At the turn of 2002, she was diagnosed with multiple myeloma when fractures in her vertebrae were found. Myeloma is a rare and almost always fatal cancer, but a few people survive. That was Daria’s plan. With Steve, her companion in battle as in life, she began the arduous struggle to treat her disease, to live a normal life, to love her children, to continue writing, and to cheerfully confront the anxious faces of her friends. She was never so sick or so weak that she did not welcome a phone call, a visitor, or, in sometimes loopy fashion, reply to a lamenting e-mail.

The course of life since her diagnosis was recounted on a Web site that Steve faithfully maintained. He posted not only treatment details (usually an array of numbers by which doctors and nurses gauged the to and fro of battle), but the course of life with Leo and Josie. Sickness can be isolating, but not for Steve and Daria.
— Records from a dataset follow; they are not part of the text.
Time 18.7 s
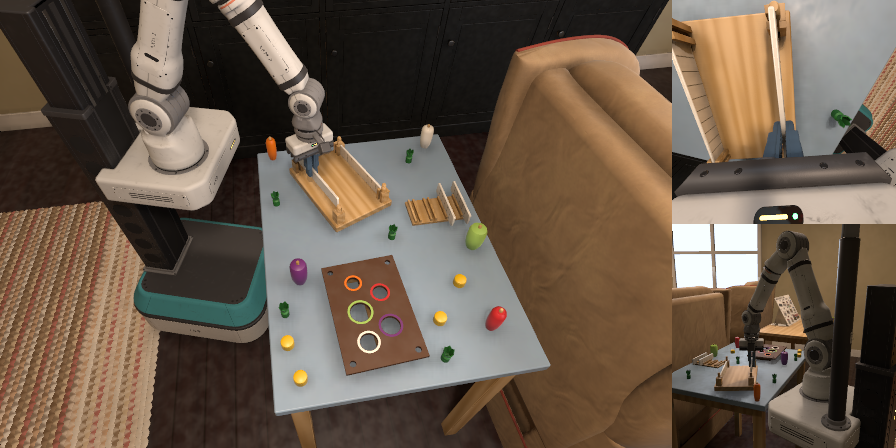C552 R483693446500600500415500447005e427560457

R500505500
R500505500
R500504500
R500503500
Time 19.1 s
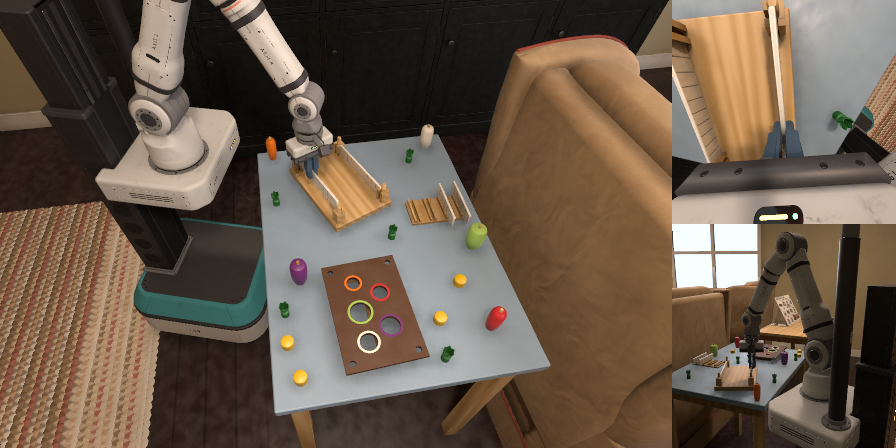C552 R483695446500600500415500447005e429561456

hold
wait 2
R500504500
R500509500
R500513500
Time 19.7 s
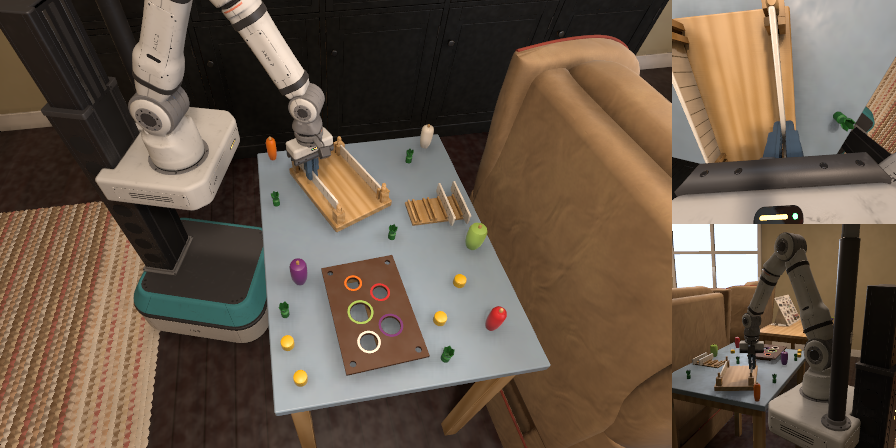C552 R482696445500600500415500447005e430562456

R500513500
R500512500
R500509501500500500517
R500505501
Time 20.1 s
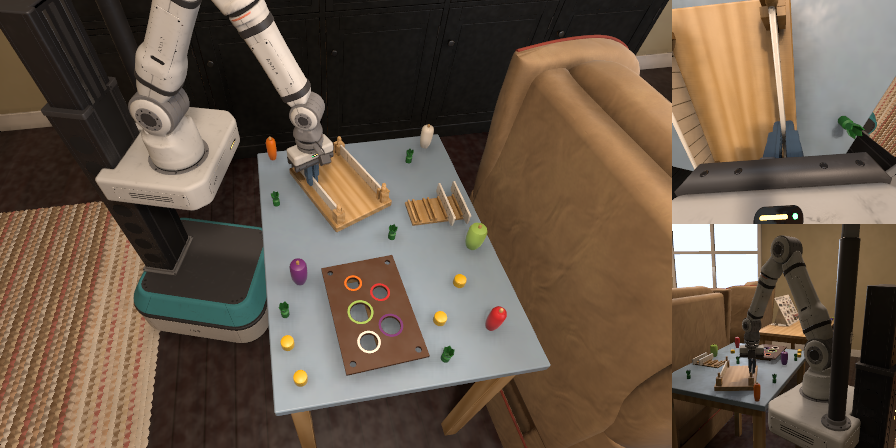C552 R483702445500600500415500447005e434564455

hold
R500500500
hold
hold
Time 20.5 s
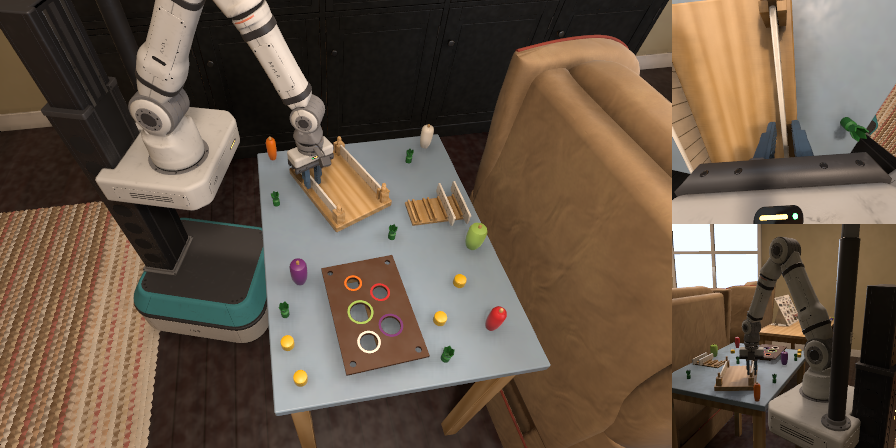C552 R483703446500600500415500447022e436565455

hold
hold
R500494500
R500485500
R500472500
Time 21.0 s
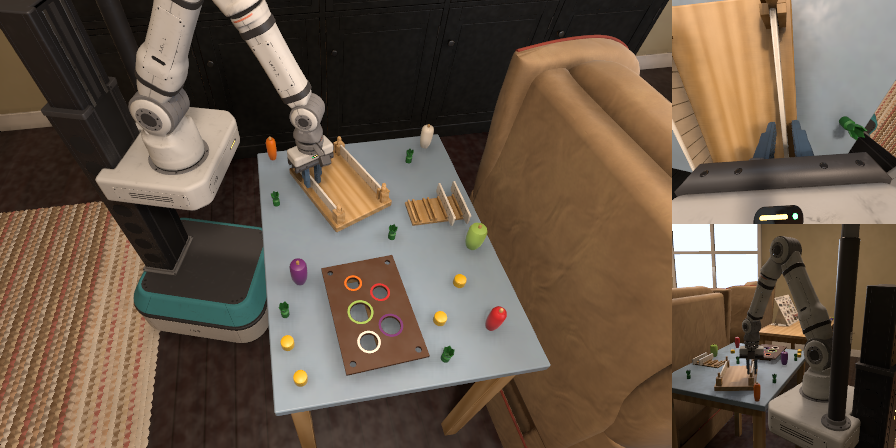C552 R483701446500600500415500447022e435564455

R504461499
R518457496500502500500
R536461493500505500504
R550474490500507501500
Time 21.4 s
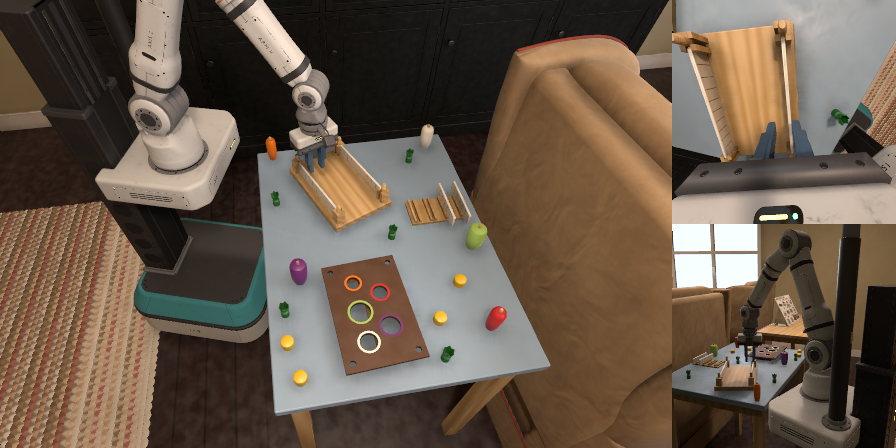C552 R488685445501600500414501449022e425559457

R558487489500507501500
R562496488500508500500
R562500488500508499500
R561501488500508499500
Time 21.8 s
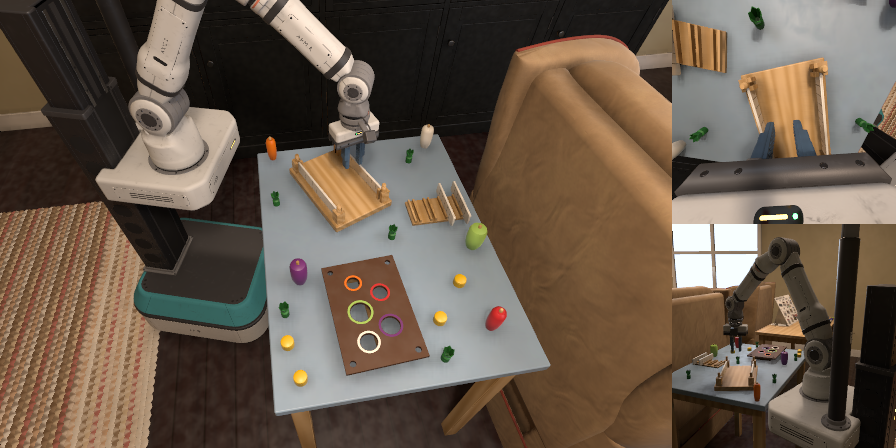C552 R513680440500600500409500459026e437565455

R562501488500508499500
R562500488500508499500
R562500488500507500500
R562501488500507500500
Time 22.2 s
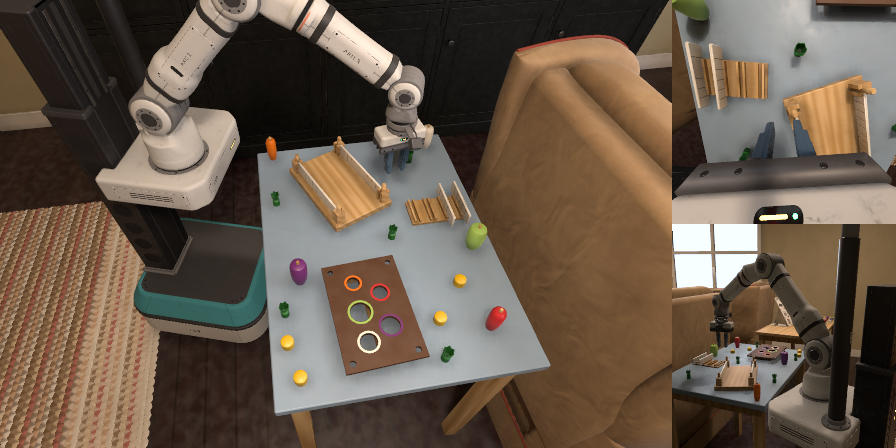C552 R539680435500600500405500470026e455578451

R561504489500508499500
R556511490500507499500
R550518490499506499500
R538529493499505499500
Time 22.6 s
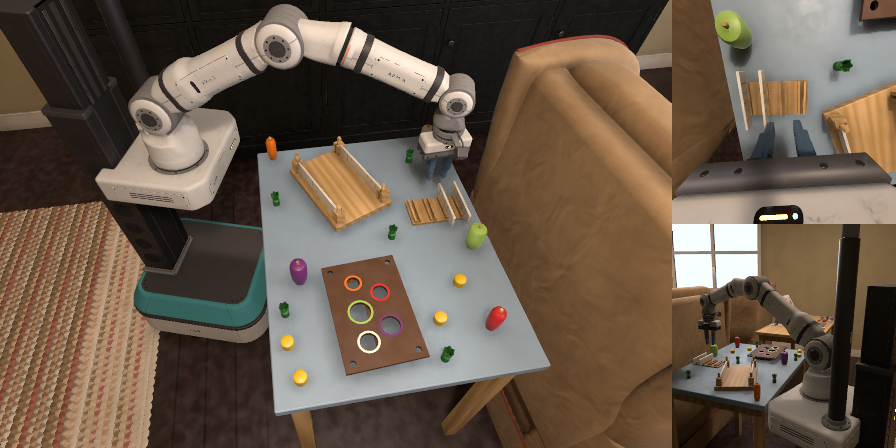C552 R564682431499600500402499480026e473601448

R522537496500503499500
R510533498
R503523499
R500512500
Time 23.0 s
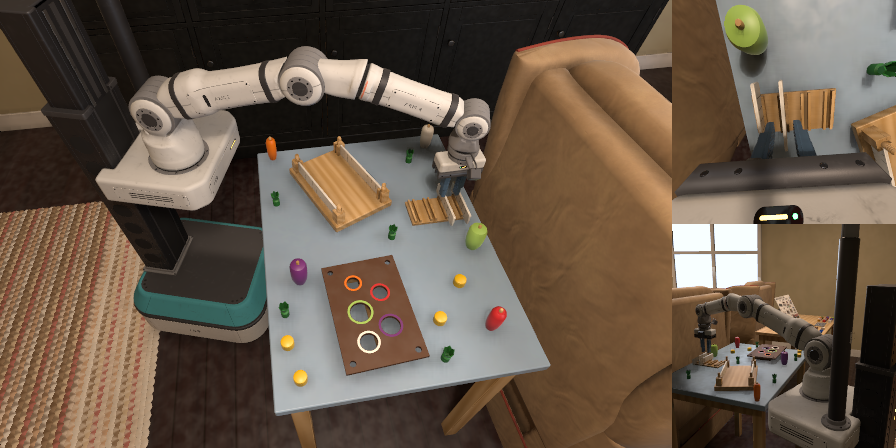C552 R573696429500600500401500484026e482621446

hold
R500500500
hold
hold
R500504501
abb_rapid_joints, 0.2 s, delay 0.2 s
Family, neighbors, friends were welcomed ever more deeply into their lives. A visit to 51 Frost Street was to encounter an outpouring of affection and food (a feast of perfectly roasted chicken prepared by Daria’s friend Jana Kiely graced the table during one of my visits).

Steve’s Web diary continued for two and a half years. For long periods after her first transplant, there were no postings. “No news is good news.” But a second transplant became necessary. More frequent postings and new numbers came along. Initially there was good news, then good news and bad news. During this past summer, Daria intermittently returned to the hospital. On one visit, she handed me a yellow pad with her funeral service written out. She wanted me to type it up. I demurred. “Just in case,” she said. I reluctantly agreed, but in an unprecedented fit of superstition, I reversed the beginning and the end of the liturgy so no evil fairy could espy its content and take her from us (Daria, the children’s book lover, understood completely).

Steve’s final post came Tuesday, September 21: “It is with utter sadness that I tell you all that our dear Daria, mother of Leo and Josie, my wife of fifteen years, died today at 1:30 p.m. at Brigham and Women’s Hospital, three years after her first symptoms of multiple myeloma, cancer of the bone marrow....Her summer was difficult, and the last few weeks seemed impossible, but Daria carried herself forward with dignity and strength and love. Even last week we thought that she might be able to turn the corner. But, she could not. The immediate cause of death was pneumonia, but much else was failing or had failed. Her friend Mary spent all of last night with her until 6 a.m. Leo and I and two of her siblings were with her this morning, and until she died.”

Daria included in her funeral liturgy this prayer:

May Josie, Leo, and Steven be well.
May they be free from suffering.
May Josie, Leo, and Steven be filled with loving kindness.
May they be happy.

And may Daria Donnelly rest in peace as well. 

Margaret O’Brien Steinfels is a former editor of Commonweal.